Doy fin a la relectura de la novela El archivo de Egipto, de Leonardo Sciascia, en la traducción de Ana
Goldar (Bruguera, Barcelona, 1982), y sigue pareciéndome, como cuando le leí en
mi época universitaria, una narración estupenda. Es, sí, la historia
magistralmente contada de una hábil impostura (la falsificación de unos códices
por parte del fraile Vella); pero también, y sobre todo, es la crónica
fidelísima, puntual, amarga e irónica de una aristocracia siciliana que se
aferra a sus privilegios. Creo que en 1989 me fijé más en el primer aspecto,
mientras que ahora (ampliación de mis horizontes como lector) reparo más en la
segunda de las interpretaciones o aristas de la obra.

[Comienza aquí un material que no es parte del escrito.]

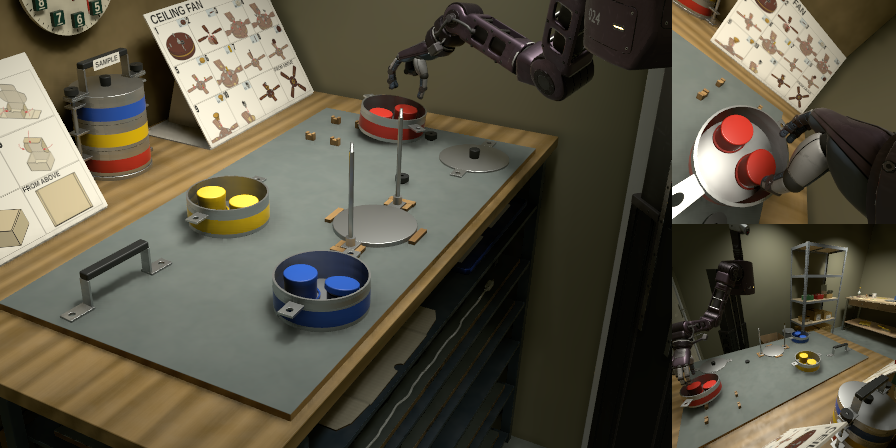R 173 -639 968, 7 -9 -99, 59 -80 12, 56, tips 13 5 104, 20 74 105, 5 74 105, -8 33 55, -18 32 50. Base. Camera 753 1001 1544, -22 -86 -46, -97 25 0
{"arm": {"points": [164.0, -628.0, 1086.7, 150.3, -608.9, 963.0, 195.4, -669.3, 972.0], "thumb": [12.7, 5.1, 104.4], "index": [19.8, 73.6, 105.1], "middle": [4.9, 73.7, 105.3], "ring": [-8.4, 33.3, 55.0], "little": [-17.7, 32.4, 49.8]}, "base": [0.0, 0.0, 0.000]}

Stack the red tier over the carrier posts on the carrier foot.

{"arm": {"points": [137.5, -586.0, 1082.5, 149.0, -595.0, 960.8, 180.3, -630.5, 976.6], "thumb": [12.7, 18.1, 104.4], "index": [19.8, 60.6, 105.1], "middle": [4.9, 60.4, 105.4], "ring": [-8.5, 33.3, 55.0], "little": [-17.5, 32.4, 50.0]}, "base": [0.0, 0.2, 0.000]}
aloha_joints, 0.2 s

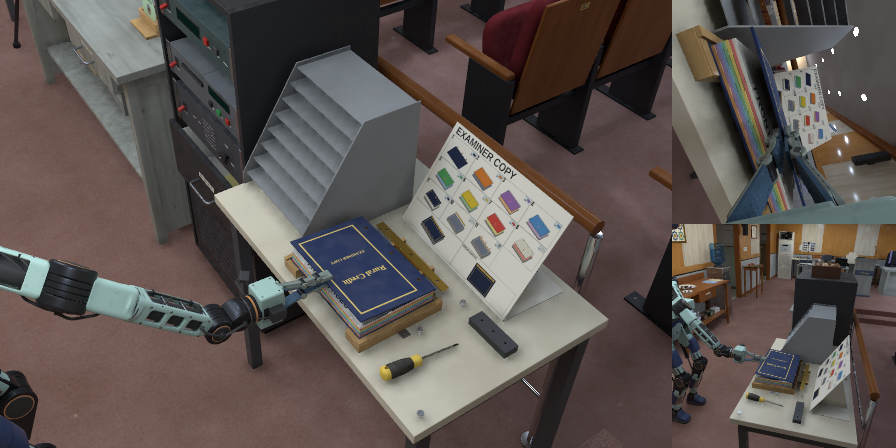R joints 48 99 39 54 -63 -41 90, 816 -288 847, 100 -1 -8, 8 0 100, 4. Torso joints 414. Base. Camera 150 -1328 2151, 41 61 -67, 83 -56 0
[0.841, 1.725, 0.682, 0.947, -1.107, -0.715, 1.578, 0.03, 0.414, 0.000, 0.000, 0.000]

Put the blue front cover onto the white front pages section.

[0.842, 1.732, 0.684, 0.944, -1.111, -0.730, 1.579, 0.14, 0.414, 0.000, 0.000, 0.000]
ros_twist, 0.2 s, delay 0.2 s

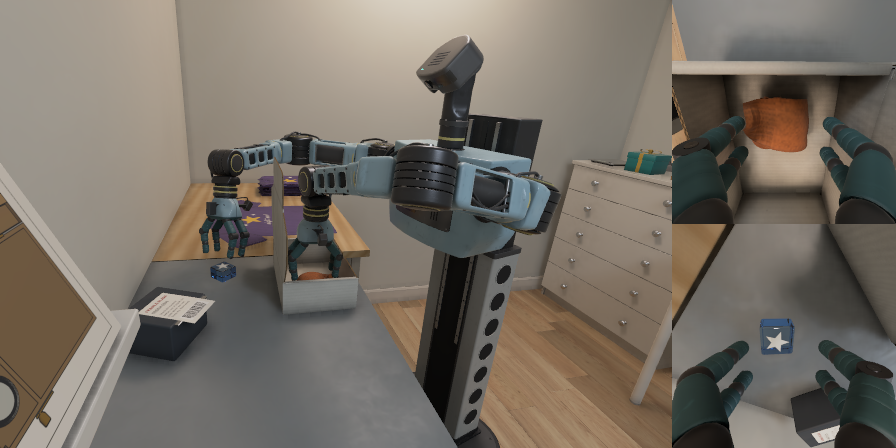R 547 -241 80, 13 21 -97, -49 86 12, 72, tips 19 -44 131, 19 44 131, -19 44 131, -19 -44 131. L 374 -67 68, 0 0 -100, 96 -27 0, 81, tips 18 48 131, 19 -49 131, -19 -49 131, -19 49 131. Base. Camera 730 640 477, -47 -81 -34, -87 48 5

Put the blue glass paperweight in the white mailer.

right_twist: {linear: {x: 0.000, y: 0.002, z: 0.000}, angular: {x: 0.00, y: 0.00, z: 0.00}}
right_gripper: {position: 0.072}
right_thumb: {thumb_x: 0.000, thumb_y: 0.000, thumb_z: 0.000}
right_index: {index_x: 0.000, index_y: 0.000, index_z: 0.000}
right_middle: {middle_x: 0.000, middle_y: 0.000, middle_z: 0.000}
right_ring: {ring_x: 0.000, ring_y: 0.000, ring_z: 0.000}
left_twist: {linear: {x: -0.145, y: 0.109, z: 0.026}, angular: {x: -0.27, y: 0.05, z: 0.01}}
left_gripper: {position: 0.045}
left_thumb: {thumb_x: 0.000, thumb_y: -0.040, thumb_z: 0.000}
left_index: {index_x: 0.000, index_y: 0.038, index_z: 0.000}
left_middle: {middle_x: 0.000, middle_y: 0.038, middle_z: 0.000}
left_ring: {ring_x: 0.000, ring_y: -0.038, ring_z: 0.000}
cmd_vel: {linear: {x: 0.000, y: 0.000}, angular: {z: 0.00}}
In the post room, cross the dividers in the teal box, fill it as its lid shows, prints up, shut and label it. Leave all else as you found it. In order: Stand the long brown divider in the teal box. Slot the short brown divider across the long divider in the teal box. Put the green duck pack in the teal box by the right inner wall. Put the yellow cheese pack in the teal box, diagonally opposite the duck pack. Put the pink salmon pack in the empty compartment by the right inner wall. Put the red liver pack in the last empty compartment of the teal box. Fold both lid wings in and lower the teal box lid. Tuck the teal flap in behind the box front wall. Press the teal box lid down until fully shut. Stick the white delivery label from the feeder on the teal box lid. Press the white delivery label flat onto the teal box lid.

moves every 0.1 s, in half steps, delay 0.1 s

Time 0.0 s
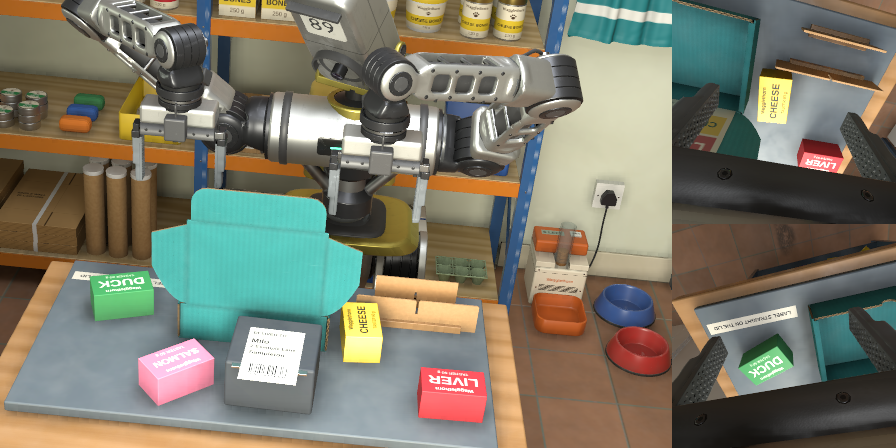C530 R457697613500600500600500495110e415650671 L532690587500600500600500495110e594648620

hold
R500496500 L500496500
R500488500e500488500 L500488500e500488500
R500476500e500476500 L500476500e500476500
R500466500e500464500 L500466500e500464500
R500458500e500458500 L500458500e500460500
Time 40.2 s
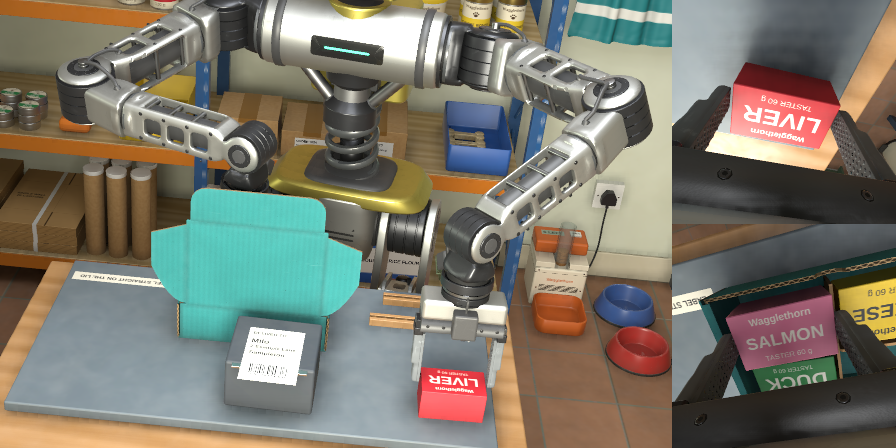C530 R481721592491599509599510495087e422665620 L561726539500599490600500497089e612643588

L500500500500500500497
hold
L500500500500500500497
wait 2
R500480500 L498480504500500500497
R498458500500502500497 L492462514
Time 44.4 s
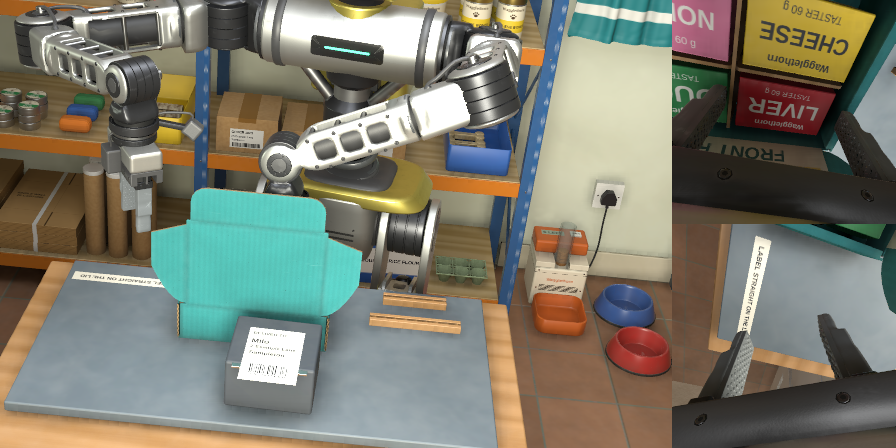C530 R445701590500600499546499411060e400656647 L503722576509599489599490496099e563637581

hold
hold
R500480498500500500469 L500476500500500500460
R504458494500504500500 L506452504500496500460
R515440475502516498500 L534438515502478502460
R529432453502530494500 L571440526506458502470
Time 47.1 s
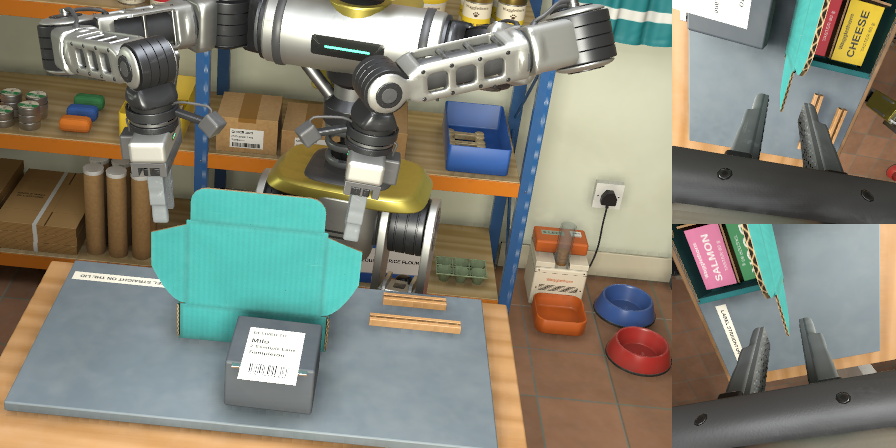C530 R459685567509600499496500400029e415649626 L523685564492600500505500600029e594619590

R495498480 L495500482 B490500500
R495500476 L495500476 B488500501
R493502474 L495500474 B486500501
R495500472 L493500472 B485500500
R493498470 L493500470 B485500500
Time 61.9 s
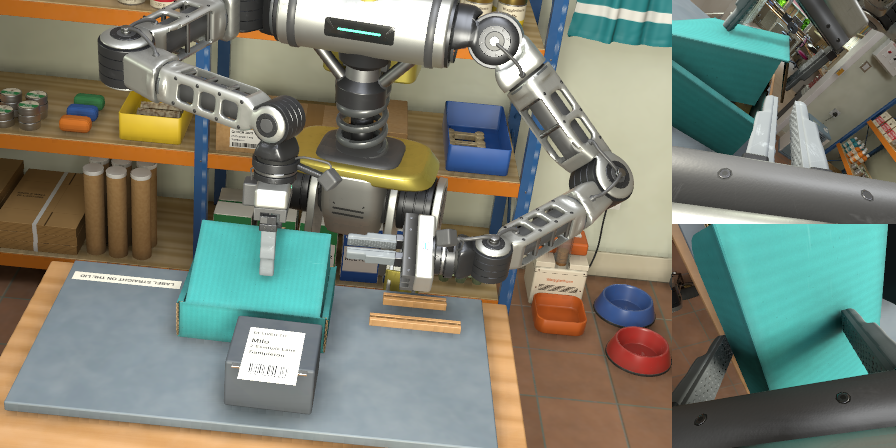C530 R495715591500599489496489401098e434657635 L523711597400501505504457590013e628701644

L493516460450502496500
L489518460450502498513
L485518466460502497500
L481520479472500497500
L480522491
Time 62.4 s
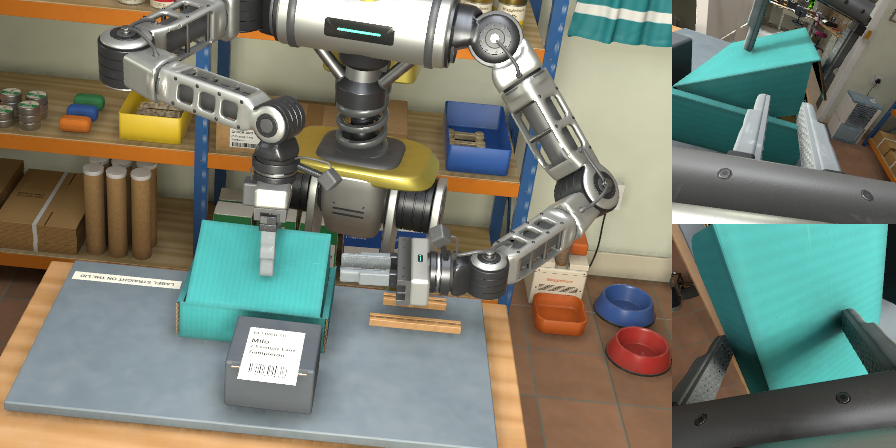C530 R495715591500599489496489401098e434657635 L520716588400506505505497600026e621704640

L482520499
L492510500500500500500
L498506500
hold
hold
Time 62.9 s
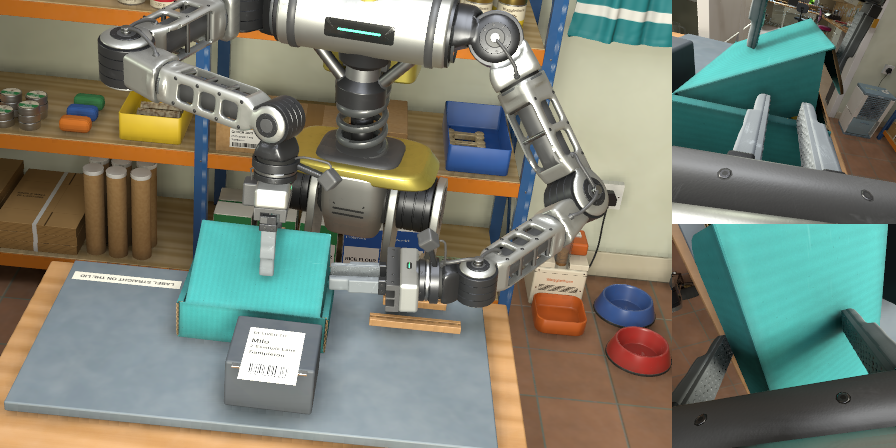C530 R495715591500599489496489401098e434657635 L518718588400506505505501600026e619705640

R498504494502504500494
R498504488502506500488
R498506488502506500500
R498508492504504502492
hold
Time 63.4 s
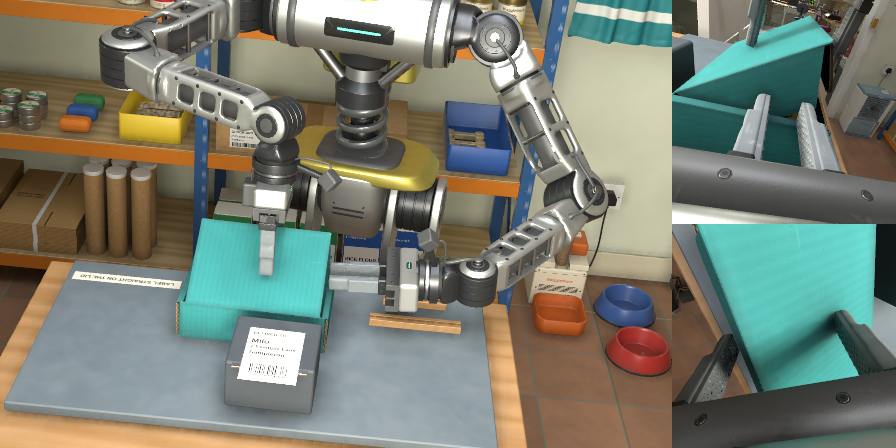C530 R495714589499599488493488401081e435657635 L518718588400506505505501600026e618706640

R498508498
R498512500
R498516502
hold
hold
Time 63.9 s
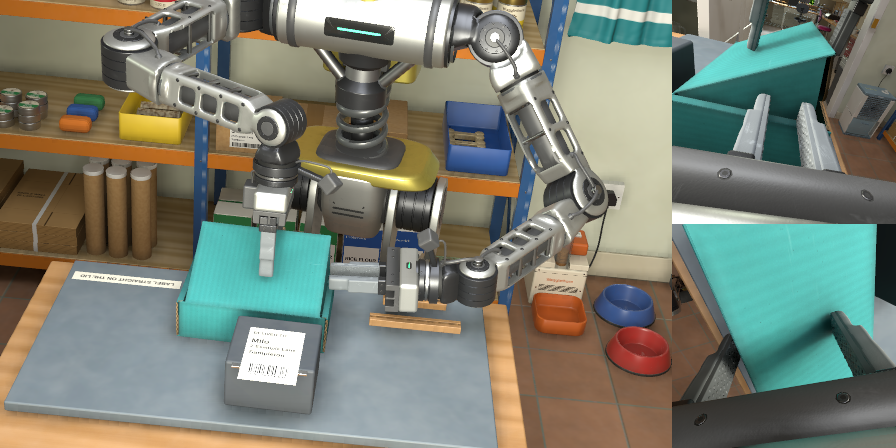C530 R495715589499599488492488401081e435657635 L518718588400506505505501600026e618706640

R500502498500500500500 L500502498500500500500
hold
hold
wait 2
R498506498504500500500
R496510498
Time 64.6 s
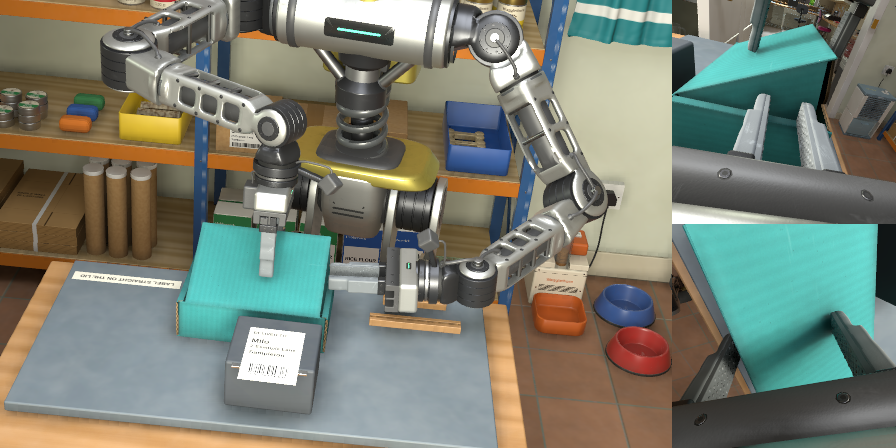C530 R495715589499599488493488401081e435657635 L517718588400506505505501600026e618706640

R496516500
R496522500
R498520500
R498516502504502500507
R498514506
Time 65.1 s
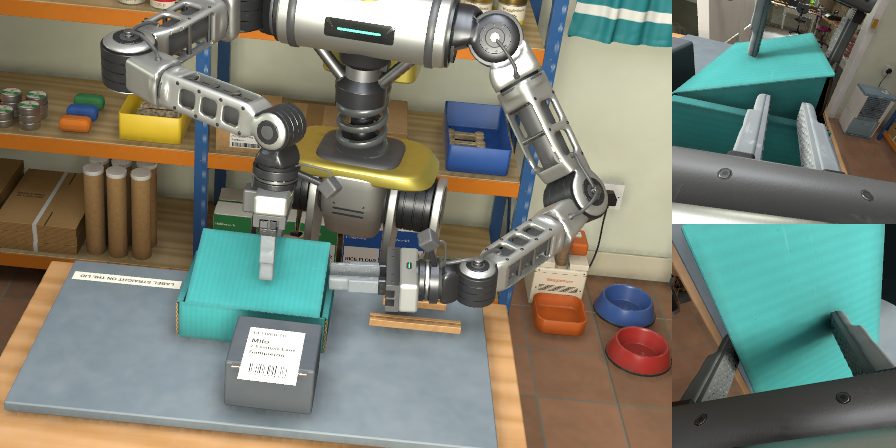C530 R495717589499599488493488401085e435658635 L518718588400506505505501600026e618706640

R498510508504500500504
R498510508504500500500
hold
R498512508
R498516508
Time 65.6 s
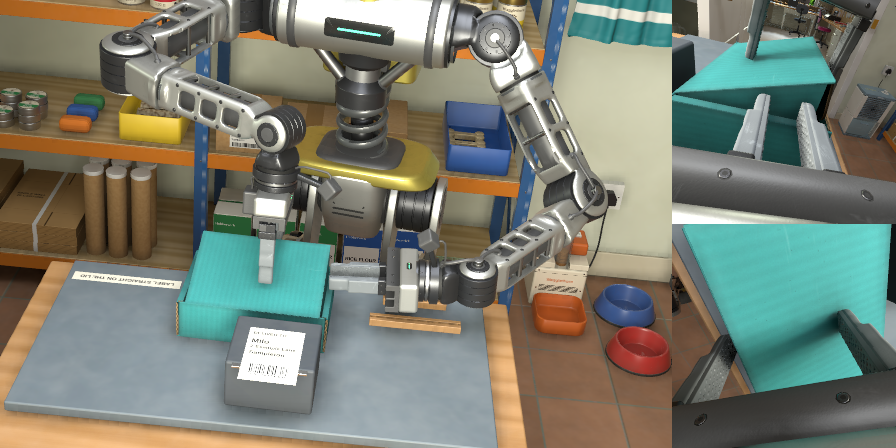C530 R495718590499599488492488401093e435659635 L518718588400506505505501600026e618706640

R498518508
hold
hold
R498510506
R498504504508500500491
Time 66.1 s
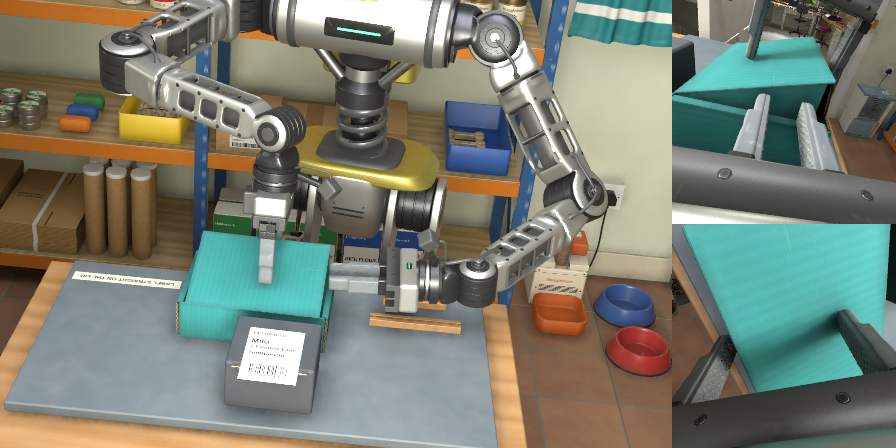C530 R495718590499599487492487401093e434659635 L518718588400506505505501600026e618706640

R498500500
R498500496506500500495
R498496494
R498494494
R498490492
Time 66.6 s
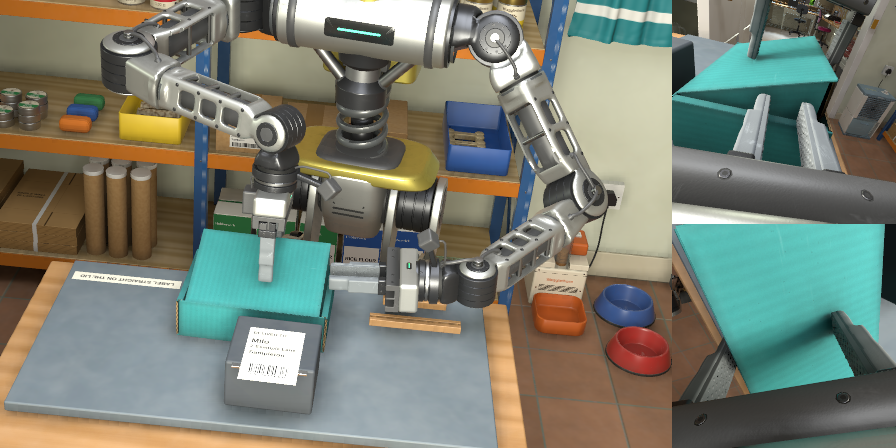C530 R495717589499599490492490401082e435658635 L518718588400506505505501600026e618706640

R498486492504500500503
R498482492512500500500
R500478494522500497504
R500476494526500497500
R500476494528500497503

Los momentos más brillantes de esta novela son, a mi entender, las
secuencias en que el astuto fray Giuseppe Vella es agasajado por nobles
pelotilleros que desean (con regalos por medio) que éste les confirme
“históricamente” su status; y los capítulos del final donde se nos desgrana la
atroz tortura que se aplica al abogado Di Blasi (feroz testimonio contra tan
inmunda práctica).
Un portento de libro.
Y apunto una frase que en la lectura de hace treinta años no me
llamó la atención de un modo especial y que ahora, huérfano ya de madre y
padre, me ha provocado auténtico escalofrío: “Cerró los ojos. Al volver a
abrirlos, su madre ya no estaba allí, para siempre”.